Basic Terms

This section presents the basic terms with which companies raising capital need to be familiar. A more detailed discussion of the valuation of startup companies and various calculations in connection with these terms is given in Chapter 9.

Sale of Shares by Shareholders Versus Investments

The main difference between the sale of shares by shareholders (a "secondary offering") a transaction to which the company is not a party and raising capital for the company (i.e., importing money into the company) is that in the latter case the company allots new shares to investors (i.e., adds shares to the company's allotted share capital), against which it receives an investment, usually in cash which it can use for its business.
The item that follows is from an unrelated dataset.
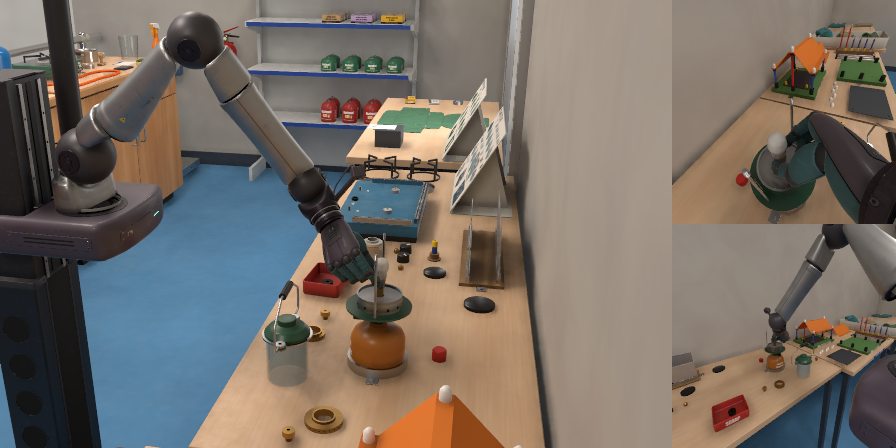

For example: Speed Ltd. has 3,000,000 shares that are equally divided between its two entrepreneurs. In other words, each entrepreneur holds 50% of the company's equity. If a certain entity were to buy 1,500,000 shares from one entrepreneur, the other entrepreneur would still hold 1,500,000 shares out of the 3,000,000 (50% of the company) and will not have been diluted at all. Ostensibly, the company's financial condition has not changed at all either, since no new funds were infused into the company. If, on the other hand, an investor invests money in the company, in consideration for which the company allots to him or her 1,500,000 shares, then, although each entrepreneur still retains 1,500,000 shares, these shares now constitute only one third of the company's equity. In other words, they were diluted by approximately 17%, or one third of their holdings (for an accurate calculation of the number of shares allotted in investments and the rate of dilution, see Chapter 9). However, in this case the company receives funds or other resources which it can use for its activities. This type of issuance is the most prevalent in early-stage equity private placements, since the main reason for raising capital is the need to infuse money into the company and not the entrepreneurs' desire to realize their investment.

Terms for Describing the Value of a Company

  • Share price The price of the share is the basic parameter for calculating the value of a company. Shares are the subject of the investment transaction and they are what changes hands from the seller to the buyer or from the company to the investor. Therefore, the price per share, multiplied by the number of shares purchased, is the gauge by which the value of the transaction is measured.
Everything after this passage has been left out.